Clinical practice differs in North America and Europe regarding the initiation time of antithrombotic prophylaxis in surgical patients. In Europe, low-molecular-weight heparin is usually initiated 12 hours preoperatively.^{8-11, 13-16, 18, 21-24, 26-29} The European approach recognizes that deep vein thrombosis typically originates perioperatively and that preoperative prophylaxis may optimize antithrombotic effectiveness.^30-32 Delayed initiation (12-24 hours postoperatively) of low-molecular-weight heparin prophylaxis is standard practice in North America to minimize bleeding risk.^{7, 12, 17, 19, 20, 33} This difference in clinical practice has led to the expressed need (by the International Consensus Statement) for a level 1 randomized trial evaluating the time of initiation of low-molecular-weight heparin thromboprophylaxis.⁶

Low-molecular-weight heparin prophylaxis has been administered once daily in patients undergoing elective hip surgery, except in the United States, where the most common regimen has been twice daily. Clinical practice in the United States reflects initial regulatory agencies approval of a twice-daily low-molecular-weight heparin regimen.^{7, 12, 20} Subsequently, once-daily administration of low-molecular-weight heparin was approved because similar outcomes were observed by direct comparison with the twice-daily regimen in a double-blind randomized trial.¹⁹

It is possible that low-molecular-weight heparin administered in closer proximity to surgery, either immediately preoperatively or early postoperatively once daily, may be more effective than the present clinical practice. This just-in-time concept harmonizes with the understanding that the risk of thrombosis starts perioperatively.^30-32 Recently, 2 published studies evaluated low-molecular-weight heparin prophylaxis administered either immediately preoperatively^{25, 34} or early postoperatively³⁴ vs oral anticoagulant prophylaxis.

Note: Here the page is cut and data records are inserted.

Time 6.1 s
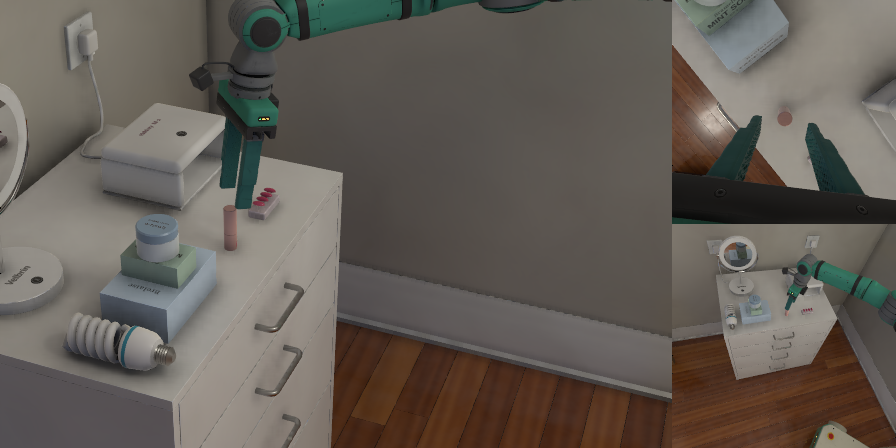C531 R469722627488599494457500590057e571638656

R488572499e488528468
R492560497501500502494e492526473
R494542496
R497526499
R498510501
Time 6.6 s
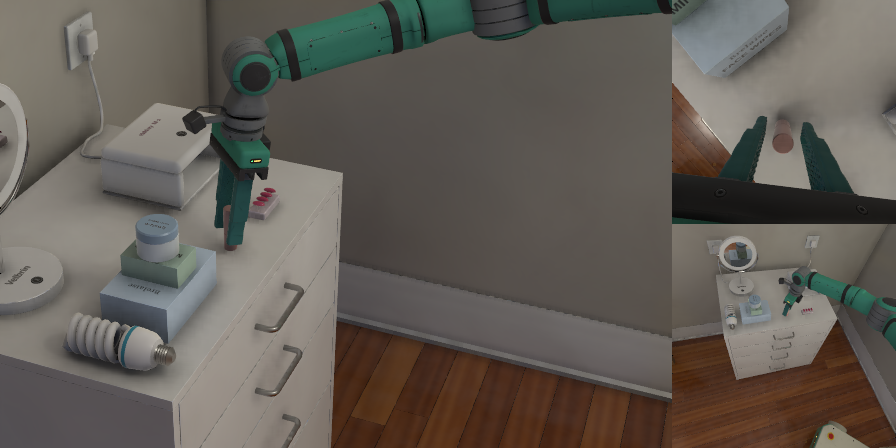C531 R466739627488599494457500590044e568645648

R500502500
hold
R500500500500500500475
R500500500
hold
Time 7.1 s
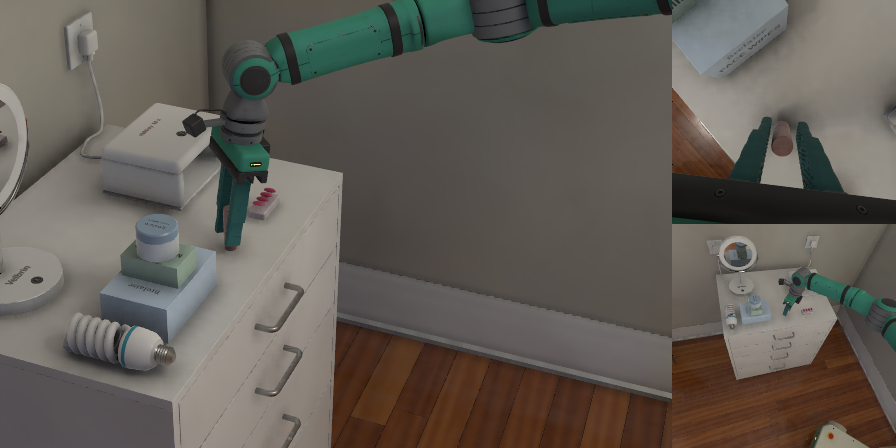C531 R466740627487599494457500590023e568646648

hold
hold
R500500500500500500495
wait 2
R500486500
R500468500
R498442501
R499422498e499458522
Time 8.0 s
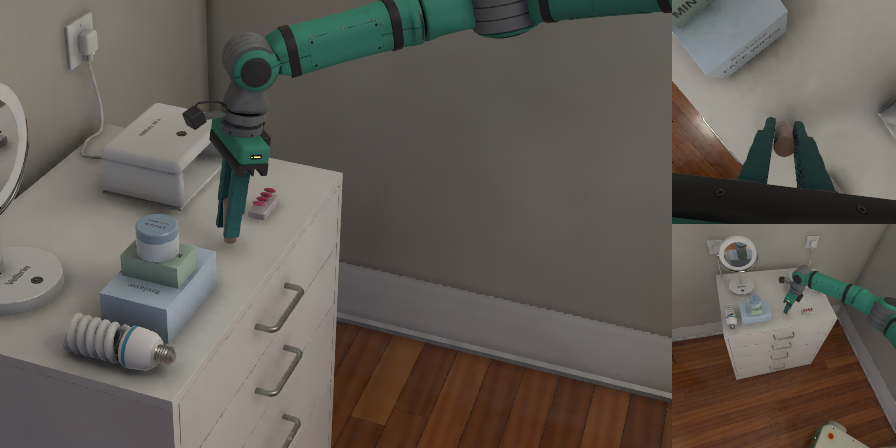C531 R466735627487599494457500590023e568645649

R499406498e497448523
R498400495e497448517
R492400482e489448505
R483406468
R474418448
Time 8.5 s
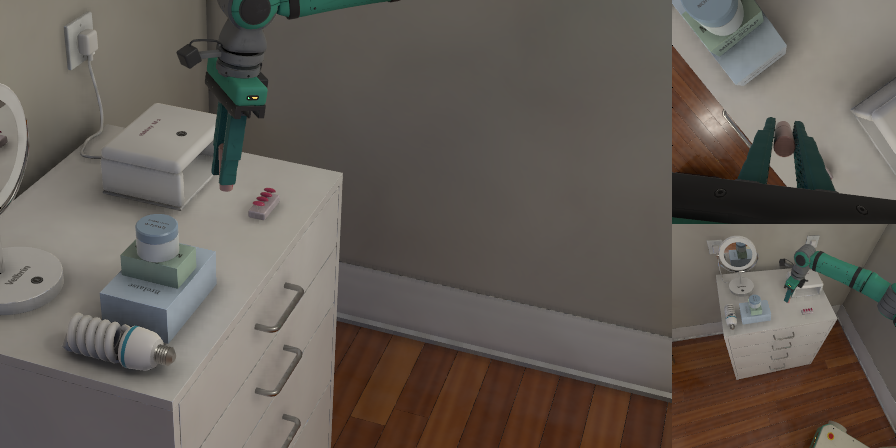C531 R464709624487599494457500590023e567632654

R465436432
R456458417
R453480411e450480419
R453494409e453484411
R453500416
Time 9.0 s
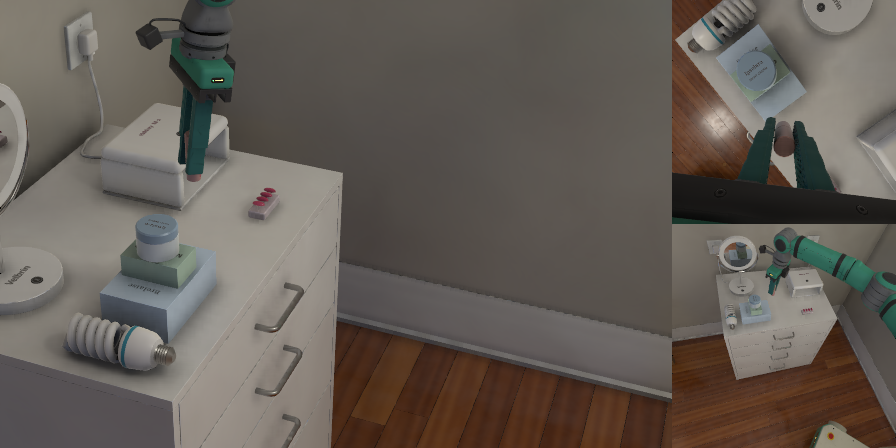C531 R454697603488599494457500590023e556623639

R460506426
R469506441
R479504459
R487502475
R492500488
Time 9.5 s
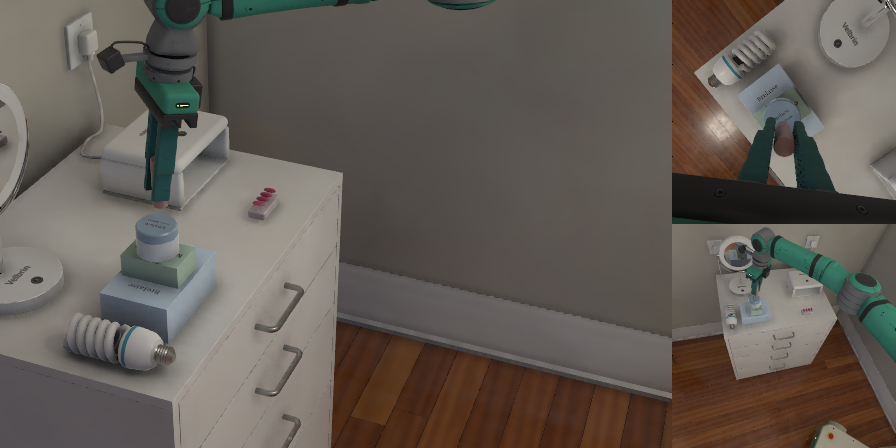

In light of these studies, we performed a systematic review of the literature to assess the efficacy and safety of low-molecular-weight heparin administered at different times in relation to surgery vs the classic reference standard, oral anticoagulant prophylaxis.

 

MATERIALS AND METHODS

 

To ensure high methodologic quality, we adhered to the 15 criteria outlined by McAlister et al.³⁵ The first 10 criteria assess methodologic rigor, and the last 5 assess the scientific basis of treatment recommendations.³⁵ We systematically identified articles for inclusion in this analysis, described variations in study design and execution, evaluated study quality,³⁶ and quantified the relative benefits of prophylaxis with low-molecular-weight heparin vs oral anticoagulants with respect to preoperative and postoperative initiation time in proximity to surgery.³⁷

STUDY IDENTIFICATION
 
All published and unpublished randomized trials comparing prophylaxis using low-molecular-weight heparin vs oral anticoagulants in patients undergoing hip arthroplasty were identified. A strategy was developed for locating all published studies in the MEDLINE database:

1.       S1 keyword (kw) (LMWH or "low-molecular-weight heparin" or clexane or clivarin or CY 216 or CY 222 or dalteparin or enoxaparin or fragmin or fraxiparine or logiparin certoparin or nadroparin or parnaparin or reviparin or tinzaparin) and kw (OAC or warfarin or coumadin).

2.       S2 (S1 and kw prophylaxis).

3.       S3 (S2 and kw hip).

4.       S4 (S3 and kw (DVT or "deep-vein thrombosis" or "deep-venous thrombosis" or "venous thromboembolism" or "proximal vein thrombosis")).

5.       S5 (S4 and kw (randomized or randomised or randomly)).

6.       S6 (S5 and kw (venograms or venography or phlebography)).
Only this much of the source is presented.